Marcelo Szuster, MBA em Finanças pelo IBMEC, que ministrou palestra sobre “As forças por trás da transformação digital”; o coordenador acadêmico de MBA em Gerenciamento de Projetos e em Gestão Estratégica de Tecnologia da Informação, André B. do Valle que falou sobre “O gerente de projetos como fator estratégico para sucesso do projeto”; a Facilitadora de Desenvolvimento para a Vale, Hanna Meirelles, que ministrou palestra sobre como empoderar a verdadeira liderança; e o mestre em administração e gestão de projetos, pesquisador e professor em várias escolas de negócios e universidades brasileiras, Farhad Abdollahyan, falou sobre metas de desenvolvimento sustentável até 2030 e o papel dos gerentes de projetos.

O último dia do evento, quarta-feira (15) iniciou com um painel de discussão que teve como tema: “O impacto da crise na área de Gerenciamento de Projetos em diferentes regiões do país”. Grandes nomes fizeram parte dessa discussão, como o CEO da Excellence Gestão Empresarial e consultor, Adilson Pize; o diretor executivo da CAF Facilities Management e consultor, Carlos Augusto Freitas; o fundador do PMI Mato Grosso, Clebiano Nogueira; o IT Sr. Delivery Manager de uma multinacional americana no Brasil e professor em diversos cursos de MBA pelo país, Juliano Reis; a gerente de produtos e serviços na equipe projetos do Banco do Nordeste e voluntária do PMI , Raquel Ximenes e o presidente do PMI-PR e Coordenador Geral da Integração Nacional dos capítulos ou sedes do PMI no Brasil, Sergio Marangoni.
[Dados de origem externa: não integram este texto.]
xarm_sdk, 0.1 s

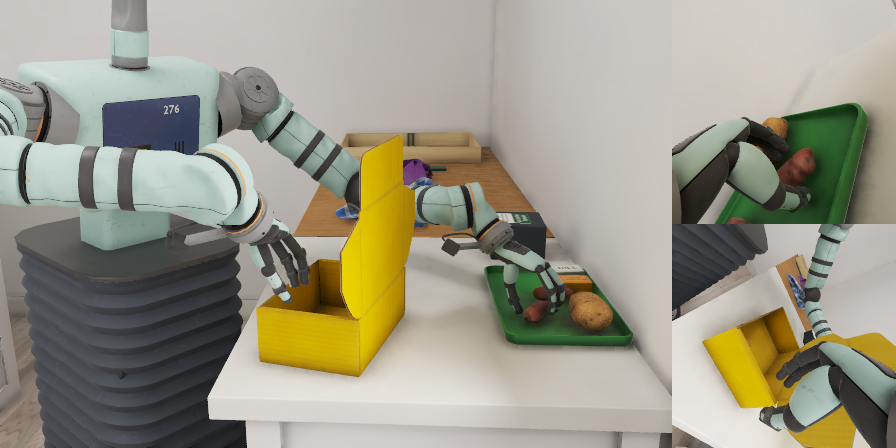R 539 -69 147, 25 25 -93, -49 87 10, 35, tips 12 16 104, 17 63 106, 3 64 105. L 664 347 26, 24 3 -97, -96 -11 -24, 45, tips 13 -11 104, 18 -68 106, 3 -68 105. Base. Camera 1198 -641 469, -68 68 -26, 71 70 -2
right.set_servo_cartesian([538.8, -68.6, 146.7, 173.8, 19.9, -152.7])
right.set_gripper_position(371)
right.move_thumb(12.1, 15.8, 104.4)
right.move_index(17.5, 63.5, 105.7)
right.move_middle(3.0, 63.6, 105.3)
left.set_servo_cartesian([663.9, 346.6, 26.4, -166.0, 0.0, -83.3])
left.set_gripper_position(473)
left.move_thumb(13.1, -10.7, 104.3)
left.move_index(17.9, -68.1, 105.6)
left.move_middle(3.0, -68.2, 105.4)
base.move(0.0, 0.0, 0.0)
Os especialistas responderam perguntas feitas pelo diretor do PMI-MG , Leandro Siqueira, que mediou o debate. Cada participante, representando uma região do Brasil, deu um breve panorama da gestão de projetos em diversos setores da economia, contou suas perspectivas de mercado e os desafios enfrentados. Segundo Sérgio Marangoni, na região Norte existe uma escassez de profissionais da área de gerenciamento de projetos, pois a maioria dos gestores ainda insiste em construir carreira nas cidades da região Sudeste como Rio de Janeiro e Belo Horizonte. “Precisamos de pessoas. As oportunidades de trabalho existem, basta se adaptar ao mercado”, diz.

O IT Sr. Delivery Manager, Juliano Reis, deixou uma mensagem aos congressistas. “O gerenciamento de projetos nunca foi tão necessário quanto agora. Antes as organizações tinham chance de errar, agora, com o erro, ela pode estar fadada ao fracasso. Por isso é tão importante que o profissional comece a investir nele mesmo, corra atrás de certificações e planeje sua carreira, pois dessa forma, quando o cenário melhorar, ele já estará pronto para o mercado e estará à frente dos concorrentes”, finaliza.

Uma das palestras finais contou com um fator surpresa. O consultor e professor nas áreas de governança, gestão e projetos, Thiago Ayres, que ministrou a palestra: “MotoRide Latin America: lições de um projeto de aventura em duas rodas”, entrou, juntamente com dois amigos, montado em suas motos.

Ayres, que atravessou seis países pela América Latina, falou sobre a importância do planejamento para se realizar uma viagem. “A viagem deve ser encarada como um verdadeiro projeto e diversos fatores precisam ser levados em consideração para garantir que a jornada seja bem sucedida. É necessário organizar, por exemplo, os horários, objetivos, determinar custos e definir roteiros”, diz. Segundo Ayres é preciso levar em consideração também os possíveis riscos de uma viagem. “Nem tudo, claro, pode ser planejado. Em uma das viagens, por exemplo, sofri um acidente com a moto que deu perda total, mas como fizemos um planejamento, garantimos mais de seis seguros, o que facilitou e muito a nossa vida”, finaliza.

A 12ª edição do Congresso será realizada em 2017 em Curitiba, no Paraná.